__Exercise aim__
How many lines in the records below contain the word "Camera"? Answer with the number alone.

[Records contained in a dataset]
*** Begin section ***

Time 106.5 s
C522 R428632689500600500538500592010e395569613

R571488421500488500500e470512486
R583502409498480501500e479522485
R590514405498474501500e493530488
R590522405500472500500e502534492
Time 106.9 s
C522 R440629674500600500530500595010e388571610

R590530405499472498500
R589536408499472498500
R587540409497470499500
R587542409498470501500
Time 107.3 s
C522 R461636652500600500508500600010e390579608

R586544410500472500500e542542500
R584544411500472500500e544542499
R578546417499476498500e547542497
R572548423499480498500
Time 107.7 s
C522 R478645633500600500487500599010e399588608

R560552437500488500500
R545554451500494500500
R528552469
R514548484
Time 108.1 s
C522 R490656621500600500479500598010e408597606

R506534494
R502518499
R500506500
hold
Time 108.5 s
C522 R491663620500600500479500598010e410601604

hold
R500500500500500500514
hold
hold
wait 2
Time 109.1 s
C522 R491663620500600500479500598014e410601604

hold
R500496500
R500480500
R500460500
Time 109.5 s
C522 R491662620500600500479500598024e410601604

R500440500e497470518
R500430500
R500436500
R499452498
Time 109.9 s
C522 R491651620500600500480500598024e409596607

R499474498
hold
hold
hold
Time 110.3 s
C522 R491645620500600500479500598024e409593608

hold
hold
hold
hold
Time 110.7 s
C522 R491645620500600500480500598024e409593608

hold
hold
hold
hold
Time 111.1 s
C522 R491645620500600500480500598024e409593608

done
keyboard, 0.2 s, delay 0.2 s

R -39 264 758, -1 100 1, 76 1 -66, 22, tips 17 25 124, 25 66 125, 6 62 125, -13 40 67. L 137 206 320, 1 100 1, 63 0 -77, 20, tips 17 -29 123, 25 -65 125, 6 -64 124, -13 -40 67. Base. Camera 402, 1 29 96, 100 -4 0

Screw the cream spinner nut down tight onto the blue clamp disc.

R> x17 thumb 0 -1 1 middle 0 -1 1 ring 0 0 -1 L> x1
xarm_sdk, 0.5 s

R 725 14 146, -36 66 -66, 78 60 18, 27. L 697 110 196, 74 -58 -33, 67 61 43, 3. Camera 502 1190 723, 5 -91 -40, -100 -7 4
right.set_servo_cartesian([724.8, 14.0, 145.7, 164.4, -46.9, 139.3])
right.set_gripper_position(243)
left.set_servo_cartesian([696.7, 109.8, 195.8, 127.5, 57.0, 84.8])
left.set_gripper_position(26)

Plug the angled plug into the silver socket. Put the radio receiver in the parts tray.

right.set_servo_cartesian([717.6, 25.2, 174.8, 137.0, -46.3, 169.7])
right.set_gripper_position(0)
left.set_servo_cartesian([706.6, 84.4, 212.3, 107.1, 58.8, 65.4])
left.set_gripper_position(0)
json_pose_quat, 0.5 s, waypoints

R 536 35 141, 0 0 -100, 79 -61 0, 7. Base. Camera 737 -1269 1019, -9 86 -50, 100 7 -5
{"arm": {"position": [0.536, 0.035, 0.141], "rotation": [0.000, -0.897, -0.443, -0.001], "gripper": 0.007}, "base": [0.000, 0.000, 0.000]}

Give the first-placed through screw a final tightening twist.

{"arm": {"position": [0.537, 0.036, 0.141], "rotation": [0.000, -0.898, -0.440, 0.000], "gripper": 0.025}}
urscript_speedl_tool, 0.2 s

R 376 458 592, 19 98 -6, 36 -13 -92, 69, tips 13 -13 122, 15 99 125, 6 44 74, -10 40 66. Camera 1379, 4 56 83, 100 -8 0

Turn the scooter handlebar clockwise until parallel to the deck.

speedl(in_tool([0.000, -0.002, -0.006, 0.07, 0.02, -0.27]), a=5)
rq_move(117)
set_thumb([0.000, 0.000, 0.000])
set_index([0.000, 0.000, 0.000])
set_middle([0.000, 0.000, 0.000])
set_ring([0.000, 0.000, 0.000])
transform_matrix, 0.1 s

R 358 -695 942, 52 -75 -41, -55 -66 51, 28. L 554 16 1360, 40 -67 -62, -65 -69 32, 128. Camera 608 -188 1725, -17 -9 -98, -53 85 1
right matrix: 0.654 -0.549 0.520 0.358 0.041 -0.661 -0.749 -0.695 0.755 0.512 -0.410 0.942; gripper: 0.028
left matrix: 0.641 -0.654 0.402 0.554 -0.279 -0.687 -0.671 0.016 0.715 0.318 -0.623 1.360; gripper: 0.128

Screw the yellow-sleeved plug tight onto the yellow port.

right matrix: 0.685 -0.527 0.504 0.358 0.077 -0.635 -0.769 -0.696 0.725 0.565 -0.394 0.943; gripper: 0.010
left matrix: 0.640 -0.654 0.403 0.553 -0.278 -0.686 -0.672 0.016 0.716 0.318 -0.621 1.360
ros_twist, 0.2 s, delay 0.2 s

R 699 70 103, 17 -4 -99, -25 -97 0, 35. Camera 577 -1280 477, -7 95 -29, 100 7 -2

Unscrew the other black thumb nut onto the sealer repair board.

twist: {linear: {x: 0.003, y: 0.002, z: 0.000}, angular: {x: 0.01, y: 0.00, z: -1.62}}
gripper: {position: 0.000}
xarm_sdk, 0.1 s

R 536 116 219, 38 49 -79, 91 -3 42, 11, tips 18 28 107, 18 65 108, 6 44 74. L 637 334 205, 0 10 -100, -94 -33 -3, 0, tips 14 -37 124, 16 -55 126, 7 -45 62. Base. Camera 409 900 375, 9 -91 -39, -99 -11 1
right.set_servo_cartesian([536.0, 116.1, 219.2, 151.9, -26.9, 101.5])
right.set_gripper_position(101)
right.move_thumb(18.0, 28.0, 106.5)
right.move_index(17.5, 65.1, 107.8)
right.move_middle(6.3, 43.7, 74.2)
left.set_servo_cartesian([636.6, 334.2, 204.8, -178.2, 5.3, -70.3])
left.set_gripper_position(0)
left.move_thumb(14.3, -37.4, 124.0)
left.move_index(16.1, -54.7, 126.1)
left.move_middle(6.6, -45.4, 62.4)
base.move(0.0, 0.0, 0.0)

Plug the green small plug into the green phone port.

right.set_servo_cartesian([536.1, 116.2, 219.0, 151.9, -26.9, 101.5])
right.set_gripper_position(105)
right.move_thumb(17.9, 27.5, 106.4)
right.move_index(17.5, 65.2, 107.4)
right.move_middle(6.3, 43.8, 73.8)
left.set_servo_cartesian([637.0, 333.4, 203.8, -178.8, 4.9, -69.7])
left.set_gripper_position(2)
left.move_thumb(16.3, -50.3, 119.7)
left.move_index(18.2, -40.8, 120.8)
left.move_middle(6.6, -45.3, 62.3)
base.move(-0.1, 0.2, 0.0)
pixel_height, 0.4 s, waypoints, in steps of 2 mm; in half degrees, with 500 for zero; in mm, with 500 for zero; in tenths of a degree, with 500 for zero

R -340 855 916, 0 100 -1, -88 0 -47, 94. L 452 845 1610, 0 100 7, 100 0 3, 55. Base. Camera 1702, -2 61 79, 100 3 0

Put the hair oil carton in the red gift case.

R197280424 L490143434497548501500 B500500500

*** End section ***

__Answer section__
8